Mereka yang menyetujui tindakan euthanasia berpendapat bahwa euthanasia adalah suatu
tindakan yang dilakukan dengan persetujuan & dilakukan dengan tujuan utama menghentikan
penderitaan pasien.Prinsip kelompok ini adalah manusia tidak boleh dipaksa untuk
menderita.Dengan demikian, tujuan utama kelompok ini yaitu meringankan penderitaan pasien
dengan memperbaiki resiko hidupnya.
Kelompok yang kontra terhadap euthanasia berpendapat bahwa euthanasia merupakan tindakan
pembunuhan terselubung, karenanya bertentangan dengan kehendak Tuhan.Kematian semata-
mata adalah hak dari Tuhan, sehingga manusia sebagai makhluk ciptaan Tuhan tidak mempunyai
hak untuk menentukan kematiannya.
Menurut PP no.18/1981 pasal 1g: menyebutkan bahwa: “Meninggal dunia adalah keadaan insani
yang diyakini oleh ahli kedokteran yang berwenang, bahwa fungsi otak, pernapasan, & atau
denyut jantung seseorang telah berhenti”. Definisi mati ini merupakan definisi yang berlaku di
Indonesia.
Mati itu sendiri sebetulnya dapat didefinisikan secara sederhana sebagai berhentinya kehidupan
secara permanen (permanent cessation of life). Hanya saja, untuk memahaminya terlebih dahulu
perlu memahami apa yang disebut hidup.
Para ahli sependapat jika definisi hidup adalah berfungsinya berbagai organ vital (paru-
paru,jantung, & otak) sebagai satu kesatuan yang utuh, ditandai oleh adanya konsumsi oksigen.
Dengan demikian definisi mati dapat diperjelas lagi menjadi berhentinya secara permanen fungsi
organ-organ vital sebagai satu kesatuan yang utuh, ditandai oleh berhentinya konsumsi oksigen.
Meskipun euthanasia bukan merupakan istilah yuridis, namun mempunyai implikasi hukum yang
sangat luas, baik pidana maupun perdata.
Pasal-pasal dalam KUHP menegaskan bahwa euthanasia baik aktif maupun pasif tanpa
permintaan adalah dilarang. Demikian pula dengan euthanasia aktif dengan permintaan.
8
Berikut adalah bunyi pasal-pasal dalam KUHP tersebut:
Pasal 338: “Barang siapa dengan sengaja menghilangkan jiwa orang lain karena pembunuhan
biasa, dihukum dengan hukuman penjara selama-lamanya lima belas tahun.”

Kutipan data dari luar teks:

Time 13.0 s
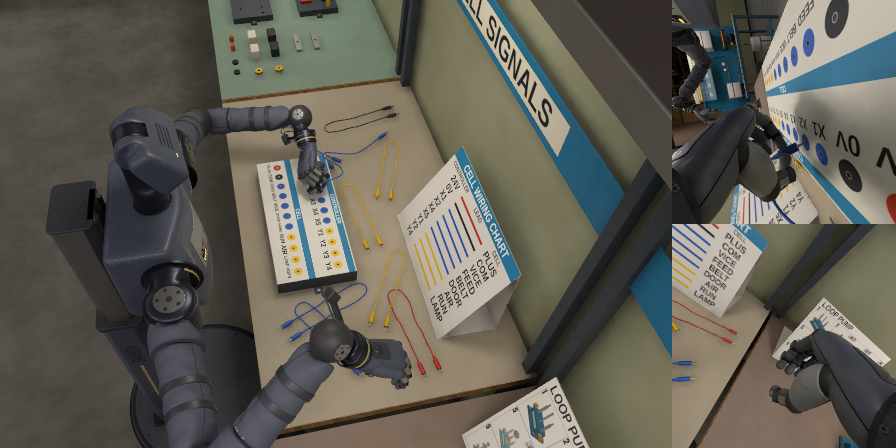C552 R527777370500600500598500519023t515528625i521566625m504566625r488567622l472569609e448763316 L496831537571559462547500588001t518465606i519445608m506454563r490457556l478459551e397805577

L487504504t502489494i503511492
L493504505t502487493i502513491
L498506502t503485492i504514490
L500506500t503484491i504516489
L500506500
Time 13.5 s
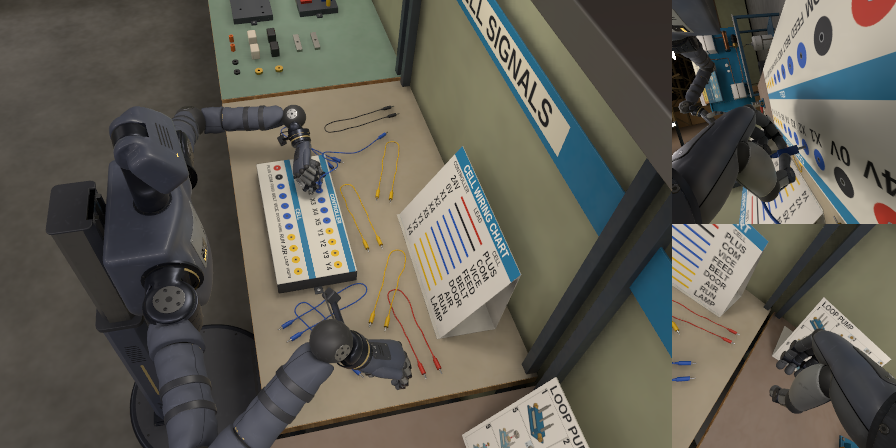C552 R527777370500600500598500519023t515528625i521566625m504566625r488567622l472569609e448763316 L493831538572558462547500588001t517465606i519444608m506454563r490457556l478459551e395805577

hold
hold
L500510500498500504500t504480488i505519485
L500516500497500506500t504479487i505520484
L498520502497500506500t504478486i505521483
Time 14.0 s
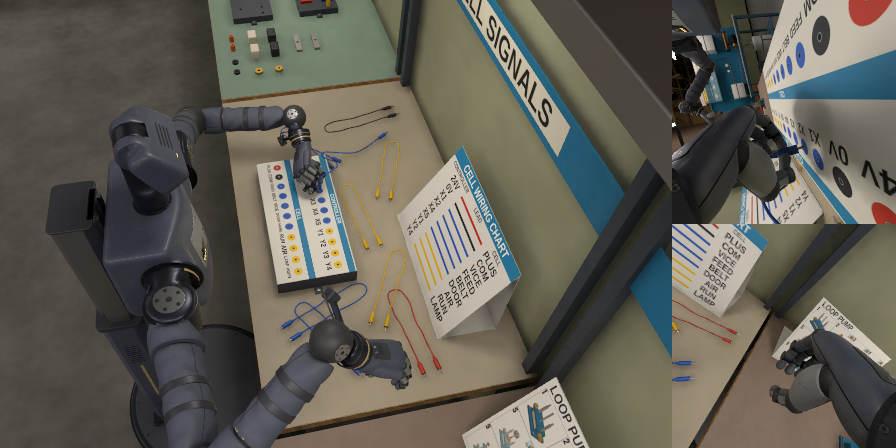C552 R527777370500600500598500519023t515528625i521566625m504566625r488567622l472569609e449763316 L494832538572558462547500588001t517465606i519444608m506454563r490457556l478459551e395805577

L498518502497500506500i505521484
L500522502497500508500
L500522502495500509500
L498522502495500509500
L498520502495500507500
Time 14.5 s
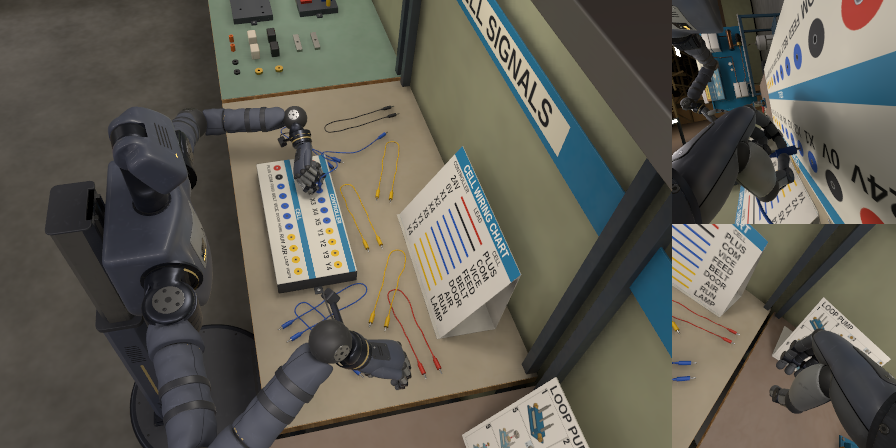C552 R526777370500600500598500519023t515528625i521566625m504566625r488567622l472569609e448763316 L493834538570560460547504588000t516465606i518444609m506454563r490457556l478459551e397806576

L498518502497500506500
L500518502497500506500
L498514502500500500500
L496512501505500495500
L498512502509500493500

Pasal 340: “Barangsiapa dengan sengaja & direncanakan lebih dahulu menghilangkan jiwa orang
lain, karena bersalah melakukan pembunuhan berencana, dipidana dengan pidana mati atau
penjara seumur hidup atau penjara sementara selama-lamanya duapuluh tahun.”
Pasal 344: “Barang siapa menghilangkan jiwa orang lain atas permintaan orang itu sendiri, yang
disebutkannya dengan nyata & sungguh-sungguh dihukum penjara selama-lamanya duabelas
tahun.”
Pasal 345: “Barangsiapa dengan sengaja membujuk orang lain untuk bunuh diri, menolongnya
dalam perbuatan itu atau memberi sarana kepadanya untuk itu, diancam dengan pidana penjara
paling lama empat tahun, kalau orang itu jadi bunuh diri.”\
Pasal 359: “Menyebabkan matinya seseorang karena kesalahan atau kelalaian, dipidana dengan
pidana penjara selama-lamanya lima tahun atau pidana kurungan selama-lamanya satu tahun”

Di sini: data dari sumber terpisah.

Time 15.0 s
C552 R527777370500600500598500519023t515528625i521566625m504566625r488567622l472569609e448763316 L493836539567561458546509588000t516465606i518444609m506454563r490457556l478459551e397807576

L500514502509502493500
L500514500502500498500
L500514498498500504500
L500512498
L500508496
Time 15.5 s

Pada dewasa ini, para dokter & petugas kesehatan lain menghadapi sejumlah masalah dalam
bidang kesehatan yang cukup berat ditinjau dari sudut medis-etis-yuridis dari semua masalah
yang ada itu. Euthanasia merupakan salah satu permasalahan yang menyulitkan bagi para dokter
& tenaga kesehatan.Mereka seringkali dihadapkan pada kasus di mana seorang pasien menderita
penyakit yang tidak dapat diobati lagi, misalnya kanker stadium lanjut, yang seringkali
menimbulkan penderitaan berat pada penderitanya.Pasien tersebut berulangkali memohon dokter
untuk mengakhiri hidupnya.Di sini yang dihadapi adalah kasus yang dapat disebut euthanasia.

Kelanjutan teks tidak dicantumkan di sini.